AT ENDO 2017

ORLANDO (FRONTLINE MEDICAL NEWS) – Roux-en-Y gastric bypass resulted in greater weight loss than sleeve gastrectomy in a study that followed more than 700 patients, an effect that was sustained over time.

However, surgical complications were more common than with sleeve gastrectomy, and patients were more likely to have an extended hospital stay.

The study, conducted by Corey Lager, MD , and his collaborators at the University of Michigan Medical Center, Ann Arbor, looked at 5-year outcomes for 380 patients who had Roux-en-Y gastric bypass (RYGB), compared with those for 336 patients who received sleeve gastrectomy (SG).

Specific outcomes examined included the amount of absolute weight loss and excess body weight loss over the 5-year study period, whether obesity-related comorbidities resolved, and the type and number of complications seen with each procedure.

Sleeve gastrectomy is becoming increasingly popular, even as RYGB and adjustable gastric banding procedures have become more and more rare, Dr. Lager said at the annual meeting of the Endocrine Society. Duodenal switch procedures have continued to represent a very small proportion of surgical weight loss surgeries. Of the four, SG accounted for nearly 80% of the procedures performed in 2013; RYGB, which accounted for about 60% of procedures in 2006, fell to about 30% of procedures by 2013.

The investigators conducted a retrospective analysis of patients undergoing RYGB or SG from January 2008 to November 2013. Patients were seen annually in postoperative follow-up, so the study was able to track body mass index (BMI), weight, excess body weight loss, hemoglobin A1c levels, blood pressure, and serum lipid and vitamin levels over the 5-year period. Additionally, the study captured 30-day postoperative complications for each procedure.

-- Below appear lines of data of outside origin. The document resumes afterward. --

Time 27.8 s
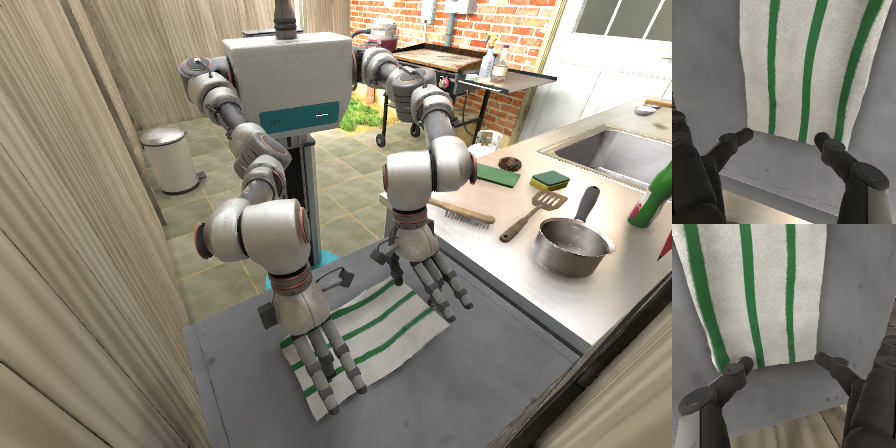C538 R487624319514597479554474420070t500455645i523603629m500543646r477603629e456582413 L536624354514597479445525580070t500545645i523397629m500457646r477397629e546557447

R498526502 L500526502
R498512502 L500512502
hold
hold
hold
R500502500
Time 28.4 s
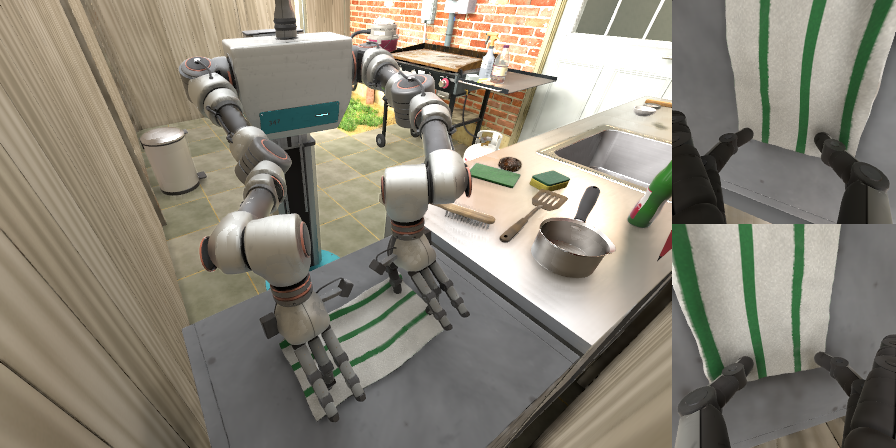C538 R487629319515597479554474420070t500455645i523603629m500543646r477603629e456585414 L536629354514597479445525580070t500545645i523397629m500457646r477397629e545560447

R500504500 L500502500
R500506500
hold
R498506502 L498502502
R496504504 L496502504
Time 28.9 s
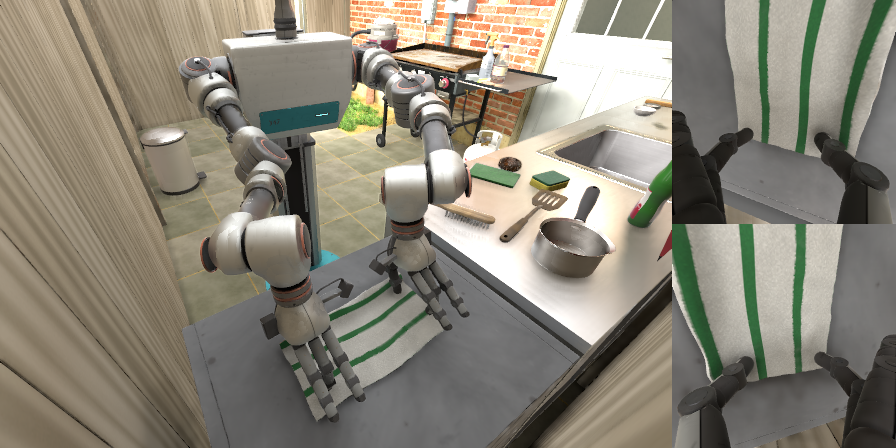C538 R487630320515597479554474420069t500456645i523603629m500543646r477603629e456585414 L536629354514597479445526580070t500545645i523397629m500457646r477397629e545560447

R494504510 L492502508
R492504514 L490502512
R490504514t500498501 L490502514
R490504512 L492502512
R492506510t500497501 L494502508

Although about 80% of patients undergoing each procedure were female and baseline lab values and characteristics were similar in many respects, patients undergoing sleeve gastrectomy had higher body weight (mean, 143 kg) and BMI (mean, 50 kg/m2), compared with those who received RYGB (weight, 133 kg; BMI, 47; P less than .001 for both). The average age in both groups was about 45 years.

Sleeve gastrectomy patients were less likely to continue for the full 5 years of follow-up. Of 336 SG patients originally enrolled, 93 had 5-year data. Of the 380 RYGB patients, 188 returned for the 5-year follow-up.

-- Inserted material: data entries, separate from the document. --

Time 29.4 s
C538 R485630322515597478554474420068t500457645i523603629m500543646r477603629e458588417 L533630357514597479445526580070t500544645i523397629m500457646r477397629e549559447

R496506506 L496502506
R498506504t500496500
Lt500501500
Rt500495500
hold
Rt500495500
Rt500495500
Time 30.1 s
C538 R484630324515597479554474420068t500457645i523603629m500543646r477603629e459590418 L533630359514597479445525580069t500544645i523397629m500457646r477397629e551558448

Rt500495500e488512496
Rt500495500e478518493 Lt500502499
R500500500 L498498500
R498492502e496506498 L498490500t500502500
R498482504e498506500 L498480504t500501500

At all time points, the RYGB patients had significantly more total weight loss than the SG patients (P less than .05); the initial weight loss for RYGB patients approached 28% of body weight at year 1, compared with about 23% for the SG patients. By the end of the 5-year period, RYGB patients had maintained about a 24% weight loss, compared with almost 20% for the SG group.

This pattern was mirrored for BMI in each cohort: At year 1, the RYGB patients were down about 14 points, compared with about 12 points for the SG group. By year 5, the difference had narrowed so that each group had lost a mean of between 11 and 12 points from their original BMI, but the difference was still statistically significant (P less than .05).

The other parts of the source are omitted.